В день радостной годовщины эта благородная дама настраивалась так, что вся целиком состояла из героического долготерпения и героического всепрощения. Сквозь непроглядный мрак ее спокойствия просвечивали намеки на былые возможности сделать лучшую партию, херувим же представлялся извергом, которому бог отдал в награду неизвестно за что такое сокровище, хотя многие, гораздо более достойные люди, тщетно стремились им завладеть. Эта позиция херувима по отношению к сокровищу установилась так твердо, что ко дню годовщины он всегда настраивался на покаянный лад. Возможно, что покаянное настроение доходило в нем даже до укоров самому себе: как это он посмел жениться на такой возвышенной личности?

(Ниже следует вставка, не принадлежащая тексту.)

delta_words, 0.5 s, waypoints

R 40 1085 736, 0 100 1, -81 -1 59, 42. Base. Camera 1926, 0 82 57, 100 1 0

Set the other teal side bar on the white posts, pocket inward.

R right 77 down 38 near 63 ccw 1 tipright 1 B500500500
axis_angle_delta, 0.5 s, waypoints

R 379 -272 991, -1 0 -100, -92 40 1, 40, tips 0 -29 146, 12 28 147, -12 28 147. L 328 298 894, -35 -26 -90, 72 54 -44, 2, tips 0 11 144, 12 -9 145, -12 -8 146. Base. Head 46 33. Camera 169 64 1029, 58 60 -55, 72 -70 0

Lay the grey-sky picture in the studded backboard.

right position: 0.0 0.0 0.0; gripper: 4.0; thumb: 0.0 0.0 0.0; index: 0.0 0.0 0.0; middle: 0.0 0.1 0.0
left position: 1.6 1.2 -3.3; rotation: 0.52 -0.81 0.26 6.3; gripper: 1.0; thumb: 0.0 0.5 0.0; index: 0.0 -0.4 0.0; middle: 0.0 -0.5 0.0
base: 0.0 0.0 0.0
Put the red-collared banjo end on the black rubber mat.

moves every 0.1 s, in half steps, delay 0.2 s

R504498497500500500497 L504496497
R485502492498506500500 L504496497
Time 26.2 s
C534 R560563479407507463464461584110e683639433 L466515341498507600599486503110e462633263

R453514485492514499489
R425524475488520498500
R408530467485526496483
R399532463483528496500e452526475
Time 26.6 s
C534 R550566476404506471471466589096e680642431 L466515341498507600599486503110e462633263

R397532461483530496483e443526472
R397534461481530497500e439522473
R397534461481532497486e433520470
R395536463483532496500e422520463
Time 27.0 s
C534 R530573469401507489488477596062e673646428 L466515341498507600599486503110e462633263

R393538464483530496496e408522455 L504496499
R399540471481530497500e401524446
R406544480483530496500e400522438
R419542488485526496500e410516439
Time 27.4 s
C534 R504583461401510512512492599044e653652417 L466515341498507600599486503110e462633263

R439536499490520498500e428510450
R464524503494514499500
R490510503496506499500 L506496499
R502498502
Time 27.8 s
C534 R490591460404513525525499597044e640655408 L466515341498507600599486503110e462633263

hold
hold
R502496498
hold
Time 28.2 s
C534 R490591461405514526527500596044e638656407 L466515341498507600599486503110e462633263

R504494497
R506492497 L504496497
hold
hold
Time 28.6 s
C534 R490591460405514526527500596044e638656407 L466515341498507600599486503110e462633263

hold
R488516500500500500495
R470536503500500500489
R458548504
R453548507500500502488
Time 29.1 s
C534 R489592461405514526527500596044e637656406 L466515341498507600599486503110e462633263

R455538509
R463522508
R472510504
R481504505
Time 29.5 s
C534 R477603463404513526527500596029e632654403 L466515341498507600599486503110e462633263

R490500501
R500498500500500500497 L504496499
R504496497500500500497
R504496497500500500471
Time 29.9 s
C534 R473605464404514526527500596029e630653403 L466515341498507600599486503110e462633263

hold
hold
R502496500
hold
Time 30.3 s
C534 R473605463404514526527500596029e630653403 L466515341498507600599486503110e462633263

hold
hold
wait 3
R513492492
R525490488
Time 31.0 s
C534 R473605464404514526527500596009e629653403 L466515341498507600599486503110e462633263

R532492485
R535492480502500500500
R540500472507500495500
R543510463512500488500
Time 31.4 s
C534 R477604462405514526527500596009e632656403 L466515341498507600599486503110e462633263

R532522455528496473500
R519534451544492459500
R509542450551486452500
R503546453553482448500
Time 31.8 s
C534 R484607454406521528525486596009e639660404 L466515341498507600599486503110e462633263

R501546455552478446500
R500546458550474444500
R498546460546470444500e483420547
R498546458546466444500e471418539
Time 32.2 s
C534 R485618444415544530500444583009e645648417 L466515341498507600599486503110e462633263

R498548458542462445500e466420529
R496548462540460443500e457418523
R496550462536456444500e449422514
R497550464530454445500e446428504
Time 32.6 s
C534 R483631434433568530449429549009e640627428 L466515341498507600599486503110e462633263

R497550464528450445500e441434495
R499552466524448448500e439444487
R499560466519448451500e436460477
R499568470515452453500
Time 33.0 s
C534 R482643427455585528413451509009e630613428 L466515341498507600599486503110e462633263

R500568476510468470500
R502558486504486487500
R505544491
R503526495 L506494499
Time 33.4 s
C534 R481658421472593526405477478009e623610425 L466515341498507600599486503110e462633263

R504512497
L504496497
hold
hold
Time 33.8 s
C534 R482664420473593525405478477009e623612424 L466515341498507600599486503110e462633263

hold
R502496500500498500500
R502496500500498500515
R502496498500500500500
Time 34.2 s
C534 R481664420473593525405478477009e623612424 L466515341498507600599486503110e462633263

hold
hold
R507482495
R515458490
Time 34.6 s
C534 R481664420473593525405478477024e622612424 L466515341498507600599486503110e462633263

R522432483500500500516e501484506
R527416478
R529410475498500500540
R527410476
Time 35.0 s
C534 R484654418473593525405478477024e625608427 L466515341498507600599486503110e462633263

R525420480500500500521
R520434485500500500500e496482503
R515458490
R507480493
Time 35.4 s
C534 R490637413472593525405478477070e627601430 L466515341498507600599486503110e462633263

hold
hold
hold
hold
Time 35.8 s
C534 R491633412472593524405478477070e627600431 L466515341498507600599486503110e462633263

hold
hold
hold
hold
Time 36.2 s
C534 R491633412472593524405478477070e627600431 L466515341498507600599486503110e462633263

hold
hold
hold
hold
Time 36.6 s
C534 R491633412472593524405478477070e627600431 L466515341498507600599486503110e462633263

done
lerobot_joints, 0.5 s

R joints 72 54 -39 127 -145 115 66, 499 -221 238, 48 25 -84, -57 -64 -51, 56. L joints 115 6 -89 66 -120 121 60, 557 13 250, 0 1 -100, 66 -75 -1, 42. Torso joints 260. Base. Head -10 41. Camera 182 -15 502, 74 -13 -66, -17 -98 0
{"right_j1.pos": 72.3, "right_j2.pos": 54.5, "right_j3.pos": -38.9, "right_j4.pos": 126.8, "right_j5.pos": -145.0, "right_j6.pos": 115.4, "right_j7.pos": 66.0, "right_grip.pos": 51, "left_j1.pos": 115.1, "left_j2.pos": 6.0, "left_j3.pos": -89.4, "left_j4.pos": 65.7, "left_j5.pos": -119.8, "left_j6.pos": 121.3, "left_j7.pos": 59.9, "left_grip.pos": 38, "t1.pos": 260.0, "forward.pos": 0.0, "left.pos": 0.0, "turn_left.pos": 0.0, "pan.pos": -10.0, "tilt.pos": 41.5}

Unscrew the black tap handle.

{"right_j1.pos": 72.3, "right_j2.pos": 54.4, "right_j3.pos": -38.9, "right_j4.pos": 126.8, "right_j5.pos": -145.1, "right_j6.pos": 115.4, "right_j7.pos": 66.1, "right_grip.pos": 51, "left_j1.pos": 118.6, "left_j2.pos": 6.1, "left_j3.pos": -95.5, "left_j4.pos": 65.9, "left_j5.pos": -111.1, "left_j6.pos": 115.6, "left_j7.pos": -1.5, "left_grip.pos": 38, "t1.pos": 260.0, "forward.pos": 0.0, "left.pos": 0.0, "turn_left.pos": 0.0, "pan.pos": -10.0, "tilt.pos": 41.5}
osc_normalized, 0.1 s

Что касается детей от этого брака, то они знали по опыту, что торжественная годовщина ничего хорошего не сулит, и с самых юных лет мысленно выражали в этот день пожелание, чтобы или мама вышла за кого-нибудь другого, или многострадальный папа женился на ком-нибудь другом. После того как в доме остались только две младшие сестры, пытливый ум Беллы в первую же годовщину бесстрашно поднялся на головокружительную высоту вопроса, иронически обращенного к себе самой: что папа нашел в маме, чтобы разыграть такого дурачка и предложить ей руку и сердце?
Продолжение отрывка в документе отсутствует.